12. The method of any one of claims 1-11, further comprising (vii) determining the chromatin accessibility of the loci across the genome, and selecting a locus as an GSH if the locus has higher chromatin accessibility than about 90% of the plurality of loci screened.

13. The method of claim 12, wherein the chromatin accessibility is determined by an Assay for Transposase-Accessible Chromatin with high-throughput sequencing (ATAC- seq).

14. The method of claim 13, further comprising selecting a locus as an GSH if the locus is located at a distance of about 5 kb from an ATAC-seq peak.

15. The method of claim 14, wherein the ATAC-seq peak is present in both resting and activated states of a cell.
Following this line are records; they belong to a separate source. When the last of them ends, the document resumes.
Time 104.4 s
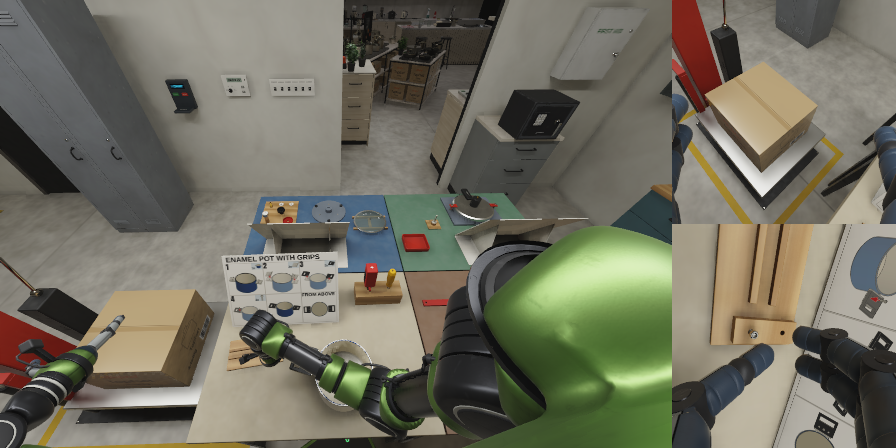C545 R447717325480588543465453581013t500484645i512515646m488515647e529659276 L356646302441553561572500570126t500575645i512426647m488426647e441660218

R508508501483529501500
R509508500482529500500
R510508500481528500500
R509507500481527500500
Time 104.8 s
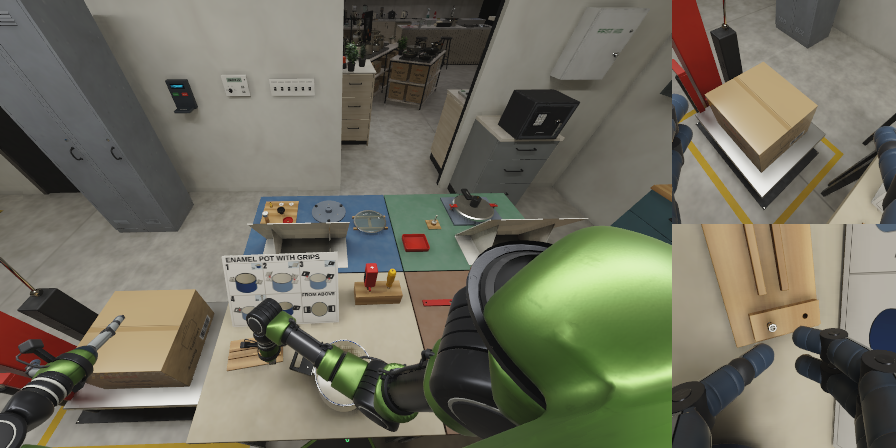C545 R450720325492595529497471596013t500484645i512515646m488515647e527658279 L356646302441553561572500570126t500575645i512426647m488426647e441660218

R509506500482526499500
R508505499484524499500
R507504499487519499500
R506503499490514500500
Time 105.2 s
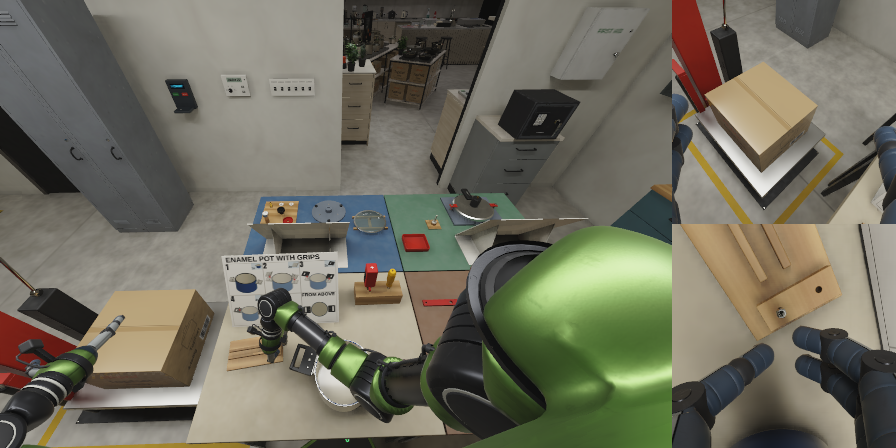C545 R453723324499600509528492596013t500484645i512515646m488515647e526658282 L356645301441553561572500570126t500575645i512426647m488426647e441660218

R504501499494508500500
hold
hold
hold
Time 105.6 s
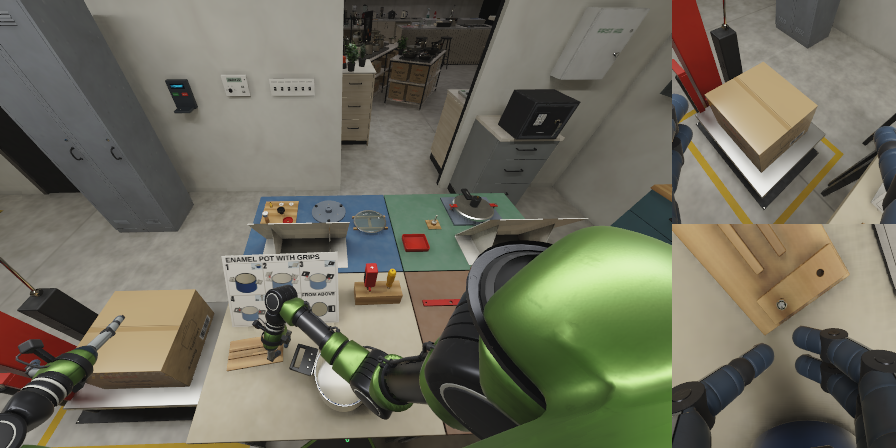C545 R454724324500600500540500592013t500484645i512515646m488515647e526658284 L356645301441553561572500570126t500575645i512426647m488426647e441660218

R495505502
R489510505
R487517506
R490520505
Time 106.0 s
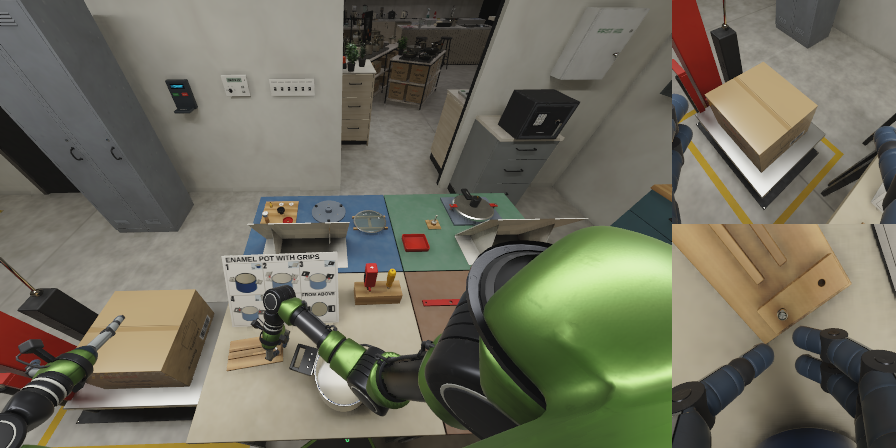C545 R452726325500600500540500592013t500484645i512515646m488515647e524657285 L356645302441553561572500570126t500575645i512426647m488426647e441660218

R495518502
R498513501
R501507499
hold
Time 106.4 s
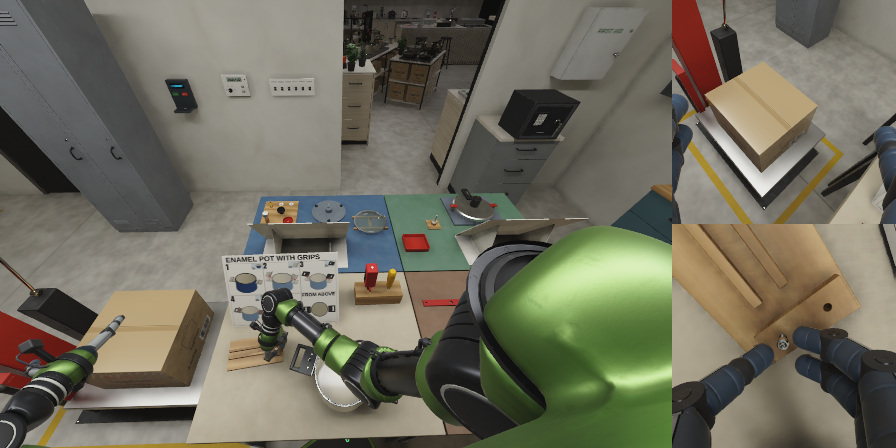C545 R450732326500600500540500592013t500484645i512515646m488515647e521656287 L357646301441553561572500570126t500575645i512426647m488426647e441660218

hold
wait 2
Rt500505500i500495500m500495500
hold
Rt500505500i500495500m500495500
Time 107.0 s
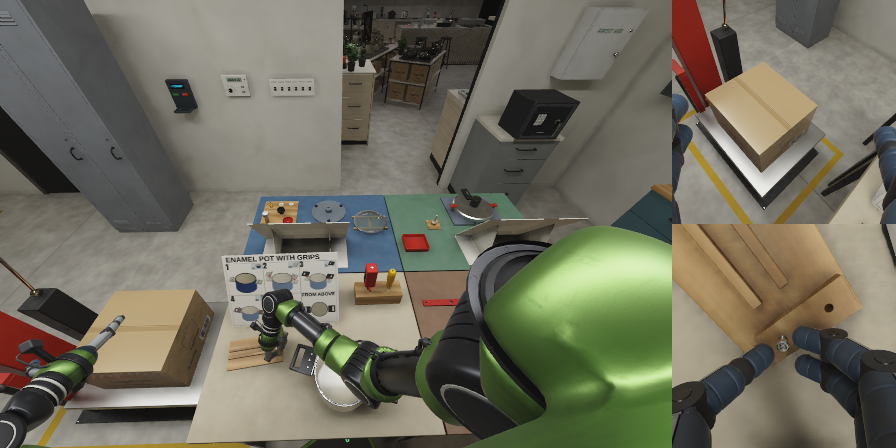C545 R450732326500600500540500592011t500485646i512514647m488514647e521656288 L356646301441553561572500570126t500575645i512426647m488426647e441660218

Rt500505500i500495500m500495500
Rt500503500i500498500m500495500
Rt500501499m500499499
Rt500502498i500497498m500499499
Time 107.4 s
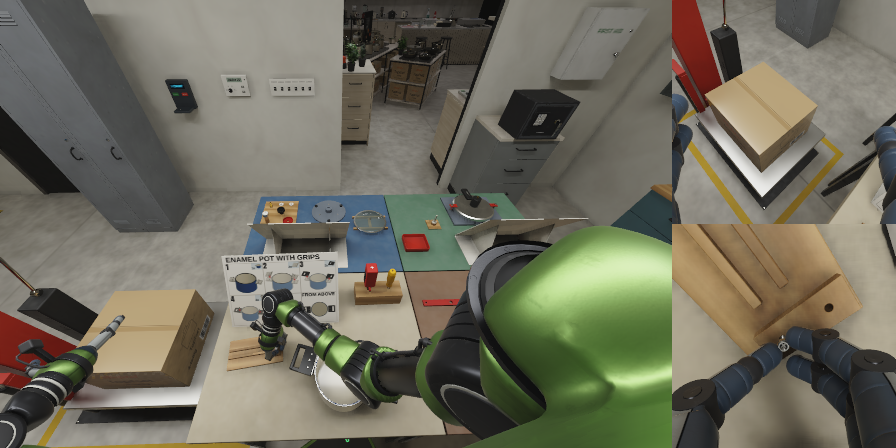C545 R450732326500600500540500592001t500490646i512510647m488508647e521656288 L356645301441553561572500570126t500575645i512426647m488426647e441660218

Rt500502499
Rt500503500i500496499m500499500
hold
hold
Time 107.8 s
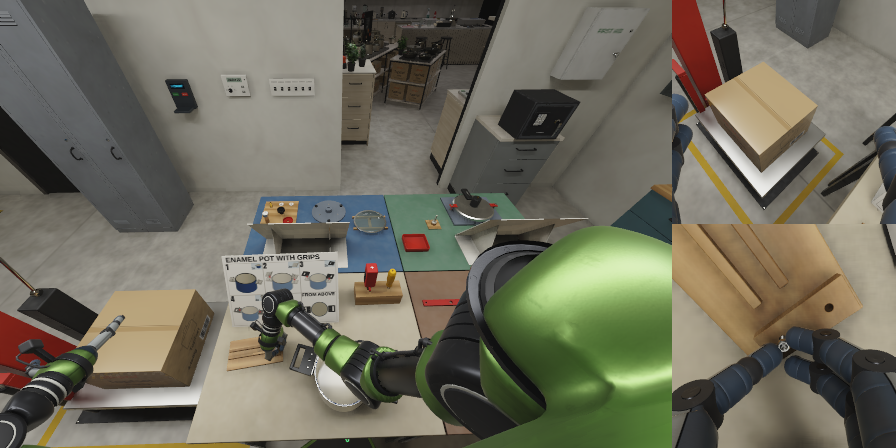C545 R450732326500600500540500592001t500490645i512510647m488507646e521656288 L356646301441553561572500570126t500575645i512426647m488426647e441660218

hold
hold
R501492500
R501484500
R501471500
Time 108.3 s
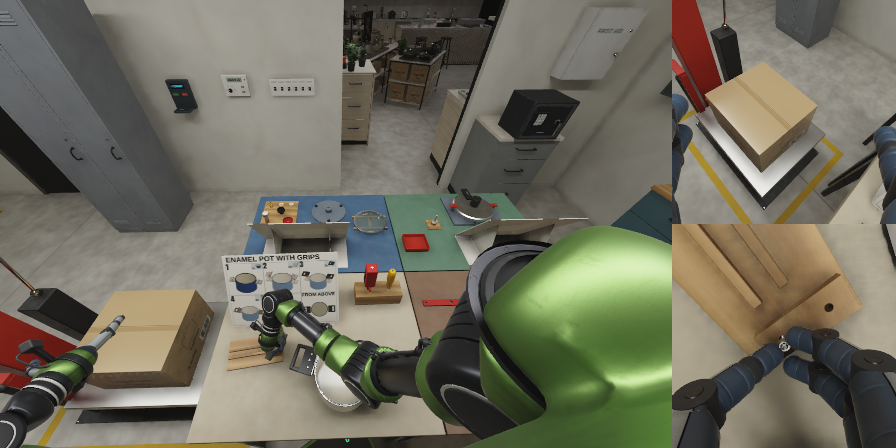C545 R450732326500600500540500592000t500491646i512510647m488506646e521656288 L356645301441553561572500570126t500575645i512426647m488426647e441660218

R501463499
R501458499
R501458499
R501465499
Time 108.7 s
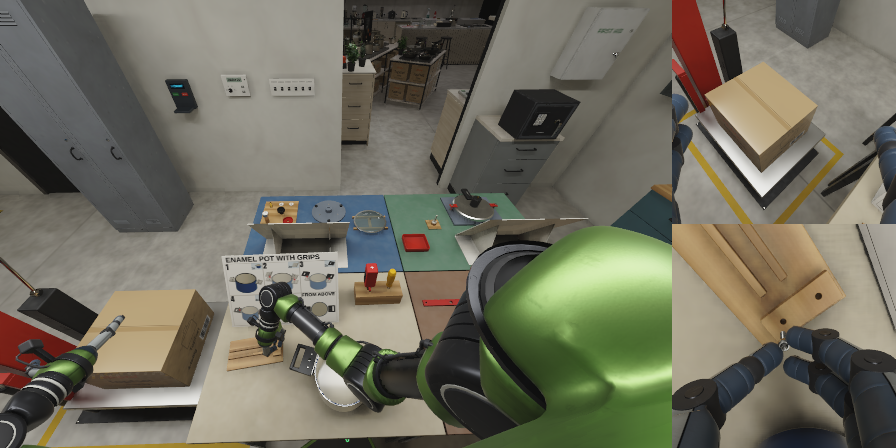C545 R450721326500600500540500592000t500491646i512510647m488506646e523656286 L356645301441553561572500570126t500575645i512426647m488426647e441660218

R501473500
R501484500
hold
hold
16. The method of any one of claims 12-15, further comprising selecting a locus as an GSH if the locus is located at a distance of up to about 250 kb from at least one gene that is activated and expressed in both resting and activated states of a cell.

17. The method of any one of claims 12-16, further comprising selecting a locus as an GSH if ATAC-seq peaks are present on both sides of the locus.

18. The method of claim 17, wherein the ATAC-seq peaks is located at a distance of up to about 250 kb from the locus.

19. The method of claim 17 or 18, wherein the ATAC-seq peaks are present in both resting and activated states of a cell.

20. The method of any one of claims 15-19, wherein the cell is a T cell.